Я все ходил, ходил и смотрел, как светится, подобно планктону в августовском море, ночное небо. Золото, поблескивавшее на горизонте, уже поступало по хрупкой стеклянной цепи наверх, на главный пульт управления, чтобы после бесцветной вспышки короткого замыкания рассыпаться мелким алым крокусом. Неужели над головой кружили летучие мыши? Я слышал, что эти летучие мыши живут в башнях училища. Да, это были они: слепые, плотоядные, они приближались, плетя на лету зрячие кружева писка.

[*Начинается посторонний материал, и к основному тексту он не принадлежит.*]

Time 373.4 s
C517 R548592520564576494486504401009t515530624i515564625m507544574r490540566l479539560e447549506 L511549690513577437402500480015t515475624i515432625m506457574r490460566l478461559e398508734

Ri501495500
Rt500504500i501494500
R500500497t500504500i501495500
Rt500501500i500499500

Наконец офицер услыхал мой стук и открыл дверь. Насколько я понял, у него была своя отдельная палатка и он еще не ложился, засидевшись за детективным романом и бутылкой виски. Он казался смущенным — по крайней мере узнал он меня не сразу. Установив мою личность и поняв, что я заболел, он принялся уговаривать меня остаться с ним до утра. Завтра первым делом пойдем в лазарет, сказал он. Мы пойдем вместе. Он был намерен обо мне позаботиться. Я вынужден был снова и снова настаивать на том, что мне срочно надо к медсестре („Я правда болен, сэр, это нельзя откладывать“), пока он, наконец, не сжалился надо мной и не отвел меня в лазарет. Даже пока я его умолял, меня не покидала мысль о том, каково было бы жить вместе с ним в этой просторной палатке. Но почему он раньше меня не замечал? Почему не пытался меня погладить? Неужели я был чем-то хуже соседа? Менее красив? Я, по крайней мере, нормальный, подумал я, бросив взгляд на его изможденное, небритое лицо, на профиль с выступом бровей в темноте, поблескивающей от ртути.
На следующее лето я отказывался ехать в лагерь до тех пор, пока мама не солгала мне, сказав, что я в качестве помощника воспитателя буду руководить любительским театром в чудесном местечке среди северных лесов, где нет почти никакой дисциплины, к тому же для меня в любом случае будет сделано исключение. Еще до начала сезона я отправился на север вместе с владельцем лагеря, который рассыпался передо мной мелким бесом („Да, так вот, тебе решать, какие пьесы ты хочешь поставить — ведь ты и есть театральная власть“). После подобных слов казалось, что он захлебывается собственным благородством; губы его вытягивались в трубочку для кислого поцелуя.
Мы ехали всё дальше на север. Я сидел рядом с владельцем лагеря на переднем сиденье и смотрел на высокие сосны, такие синие, что они почти чернели на фоне серого весеннего неба. Такого же цвета, как небо, была дорога. Когда мы одолели пологий подъем и взглянули вниз, сверху дорога показалась нам заброшенной и далекой, околдованной мраком. Но когда мы мчались через долину, дорога приблизилась и озарилась светом, а кроны иссиня-черных деревьев заскользили по блестящему металлическому капоту машины. У меня за спиной, на заднем сиденье, сидел развалясь особый отдыхающий, которого мама, по совету владельца, велела мне сторониться („Будь с ним вежлив, но не оставайся наедине“). Похоже, ей не хотелось объяснять, в чем таится опасность, но я не отставал, и тогда она наконец сказала: „Он сексуально озабочен. Раньше он уже пытался соблазнять маленьких мальчиков“. Потом она принялась уверять меня, что презирать беднягу не следует; в конце концов, он страдает какой-то болезнью мозга, принимает лекарства, не может читать. Если Бог наделил меня здравым рассудком, Он сделал это лишь для того, чтобы я мог служить ближнему.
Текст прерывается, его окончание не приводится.